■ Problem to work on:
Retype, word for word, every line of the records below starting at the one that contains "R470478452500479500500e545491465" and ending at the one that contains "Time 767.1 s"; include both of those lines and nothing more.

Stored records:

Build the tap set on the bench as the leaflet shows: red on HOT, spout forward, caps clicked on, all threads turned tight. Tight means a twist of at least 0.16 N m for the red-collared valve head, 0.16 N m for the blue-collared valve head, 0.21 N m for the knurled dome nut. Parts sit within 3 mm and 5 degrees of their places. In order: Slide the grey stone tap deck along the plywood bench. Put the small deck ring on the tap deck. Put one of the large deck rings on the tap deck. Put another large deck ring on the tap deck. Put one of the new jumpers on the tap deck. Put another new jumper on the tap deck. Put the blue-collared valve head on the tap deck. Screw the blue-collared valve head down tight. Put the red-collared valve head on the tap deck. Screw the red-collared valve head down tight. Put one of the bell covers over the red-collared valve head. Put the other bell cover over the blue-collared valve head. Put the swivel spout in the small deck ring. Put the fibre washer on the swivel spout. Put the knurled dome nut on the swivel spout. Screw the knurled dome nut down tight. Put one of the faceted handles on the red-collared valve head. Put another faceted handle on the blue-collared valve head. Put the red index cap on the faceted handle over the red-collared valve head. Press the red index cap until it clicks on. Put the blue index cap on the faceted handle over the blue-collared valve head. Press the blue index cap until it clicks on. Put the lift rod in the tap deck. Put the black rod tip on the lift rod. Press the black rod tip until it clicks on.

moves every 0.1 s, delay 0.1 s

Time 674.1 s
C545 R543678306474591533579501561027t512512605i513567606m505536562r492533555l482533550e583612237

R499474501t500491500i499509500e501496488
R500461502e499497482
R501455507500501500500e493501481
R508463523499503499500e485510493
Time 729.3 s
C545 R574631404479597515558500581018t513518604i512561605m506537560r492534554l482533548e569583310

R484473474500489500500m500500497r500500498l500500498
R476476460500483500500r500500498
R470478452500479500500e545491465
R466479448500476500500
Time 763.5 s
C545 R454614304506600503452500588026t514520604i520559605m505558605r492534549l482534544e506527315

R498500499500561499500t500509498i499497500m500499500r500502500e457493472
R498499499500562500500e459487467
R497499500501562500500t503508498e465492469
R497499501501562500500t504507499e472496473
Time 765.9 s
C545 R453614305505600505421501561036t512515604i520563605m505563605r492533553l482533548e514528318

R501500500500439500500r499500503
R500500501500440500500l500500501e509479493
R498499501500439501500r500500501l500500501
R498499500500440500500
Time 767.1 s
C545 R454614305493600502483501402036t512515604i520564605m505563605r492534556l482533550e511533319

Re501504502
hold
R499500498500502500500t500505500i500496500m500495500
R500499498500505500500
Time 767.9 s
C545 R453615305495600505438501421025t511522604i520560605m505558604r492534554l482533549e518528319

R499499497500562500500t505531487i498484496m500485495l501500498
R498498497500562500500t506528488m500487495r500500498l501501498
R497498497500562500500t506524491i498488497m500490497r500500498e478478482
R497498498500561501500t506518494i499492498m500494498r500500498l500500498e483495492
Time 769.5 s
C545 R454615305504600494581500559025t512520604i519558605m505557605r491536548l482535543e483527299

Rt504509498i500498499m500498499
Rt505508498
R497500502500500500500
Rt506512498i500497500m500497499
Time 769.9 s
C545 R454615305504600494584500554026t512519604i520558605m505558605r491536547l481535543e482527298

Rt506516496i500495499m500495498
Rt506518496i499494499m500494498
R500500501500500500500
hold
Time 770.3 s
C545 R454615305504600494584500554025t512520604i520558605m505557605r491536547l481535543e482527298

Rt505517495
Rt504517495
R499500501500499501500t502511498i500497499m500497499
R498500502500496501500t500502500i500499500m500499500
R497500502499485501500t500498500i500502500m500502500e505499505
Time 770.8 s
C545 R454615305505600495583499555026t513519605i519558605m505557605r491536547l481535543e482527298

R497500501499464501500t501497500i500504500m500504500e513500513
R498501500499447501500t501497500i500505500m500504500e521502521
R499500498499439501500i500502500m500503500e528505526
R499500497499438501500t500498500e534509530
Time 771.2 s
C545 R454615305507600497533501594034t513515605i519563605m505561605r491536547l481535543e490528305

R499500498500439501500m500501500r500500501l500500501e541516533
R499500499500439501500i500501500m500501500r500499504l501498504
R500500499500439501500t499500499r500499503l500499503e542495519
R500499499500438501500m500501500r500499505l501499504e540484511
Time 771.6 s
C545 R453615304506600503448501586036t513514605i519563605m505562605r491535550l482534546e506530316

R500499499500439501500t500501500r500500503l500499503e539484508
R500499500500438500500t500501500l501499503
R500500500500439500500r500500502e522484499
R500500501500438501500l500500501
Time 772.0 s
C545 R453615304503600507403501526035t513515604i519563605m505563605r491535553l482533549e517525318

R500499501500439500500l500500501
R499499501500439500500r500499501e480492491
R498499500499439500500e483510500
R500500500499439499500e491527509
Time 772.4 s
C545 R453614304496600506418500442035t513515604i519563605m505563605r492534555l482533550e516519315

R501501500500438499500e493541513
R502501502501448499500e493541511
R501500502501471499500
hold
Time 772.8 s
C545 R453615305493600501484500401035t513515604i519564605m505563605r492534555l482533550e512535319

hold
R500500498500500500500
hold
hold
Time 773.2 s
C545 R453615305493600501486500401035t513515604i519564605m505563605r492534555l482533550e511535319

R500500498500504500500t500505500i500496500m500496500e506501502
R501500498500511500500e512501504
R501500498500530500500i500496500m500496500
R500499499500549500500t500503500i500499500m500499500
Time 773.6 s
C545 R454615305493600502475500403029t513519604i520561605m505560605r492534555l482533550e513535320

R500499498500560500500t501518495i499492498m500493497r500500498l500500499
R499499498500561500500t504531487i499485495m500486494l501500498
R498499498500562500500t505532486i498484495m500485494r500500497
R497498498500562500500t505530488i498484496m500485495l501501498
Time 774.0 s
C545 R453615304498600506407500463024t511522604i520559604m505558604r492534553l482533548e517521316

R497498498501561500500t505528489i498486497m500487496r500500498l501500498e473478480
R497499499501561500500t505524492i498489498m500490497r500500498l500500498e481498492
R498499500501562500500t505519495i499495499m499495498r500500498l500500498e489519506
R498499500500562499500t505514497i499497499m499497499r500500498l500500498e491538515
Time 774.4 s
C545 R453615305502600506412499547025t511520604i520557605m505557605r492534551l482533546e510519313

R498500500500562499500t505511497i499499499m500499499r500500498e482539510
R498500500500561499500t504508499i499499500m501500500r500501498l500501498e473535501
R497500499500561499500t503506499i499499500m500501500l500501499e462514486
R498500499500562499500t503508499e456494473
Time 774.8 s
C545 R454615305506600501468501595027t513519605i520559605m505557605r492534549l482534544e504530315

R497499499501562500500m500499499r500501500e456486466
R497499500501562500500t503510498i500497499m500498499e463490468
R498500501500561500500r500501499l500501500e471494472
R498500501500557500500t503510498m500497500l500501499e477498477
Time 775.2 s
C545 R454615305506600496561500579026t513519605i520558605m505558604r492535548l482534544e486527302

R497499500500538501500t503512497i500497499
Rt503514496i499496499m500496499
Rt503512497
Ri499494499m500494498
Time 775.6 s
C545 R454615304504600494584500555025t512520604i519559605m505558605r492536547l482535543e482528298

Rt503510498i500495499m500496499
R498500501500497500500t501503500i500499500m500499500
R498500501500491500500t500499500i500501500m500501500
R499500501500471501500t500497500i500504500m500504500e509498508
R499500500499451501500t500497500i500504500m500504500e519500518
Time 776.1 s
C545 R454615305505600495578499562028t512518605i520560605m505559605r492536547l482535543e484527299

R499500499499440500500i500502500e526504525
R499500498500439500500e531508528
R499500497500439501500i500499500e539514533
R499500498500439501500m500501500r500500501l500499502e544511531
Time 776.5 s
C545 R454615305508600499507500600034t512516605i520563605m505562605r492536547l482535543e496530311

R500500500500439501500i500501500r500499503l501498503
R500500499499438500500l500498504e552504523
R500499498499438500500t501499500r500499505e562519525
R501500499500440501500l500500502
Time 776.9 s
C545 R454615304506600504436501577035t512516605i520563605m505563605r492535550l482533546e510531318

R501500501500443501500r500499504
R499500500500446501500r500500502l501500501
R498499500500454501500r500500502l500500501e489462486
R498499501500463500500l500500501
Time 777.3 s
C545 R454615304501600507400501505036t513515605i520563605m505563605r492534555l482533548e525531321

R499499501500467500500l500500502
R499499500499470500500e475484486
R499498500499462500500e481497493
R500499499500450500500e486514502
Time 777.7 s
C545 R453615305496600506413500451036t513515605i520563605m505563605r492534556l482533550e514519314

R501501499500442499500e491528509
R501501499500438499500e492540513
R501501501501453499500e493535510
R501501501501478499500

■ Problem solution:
R470478452500479500500e545491465
R466479448500476500500
Time 763.5 s
C545 R454614304506600503452500588026t514520604i520559605m505558605r492534549l482534544e506527315

R498500499500561499500t500509498i499497500m500499500r500502500e457493472
R498499499500562500500e459487467
R497499500501562500500t503508498e465492469
R497499501501562500500t504507499e472496473
Time 765.9 s
C545 R453614305505600505421501561036t512515604i520563605m505563605r492533553l482533548e514528318

R501500500500439500500r499500503
R500500501500440500500l500500501e509479493
R498499501500439501500r500500501l500500501
R498499500500440500500
Time 767.1 s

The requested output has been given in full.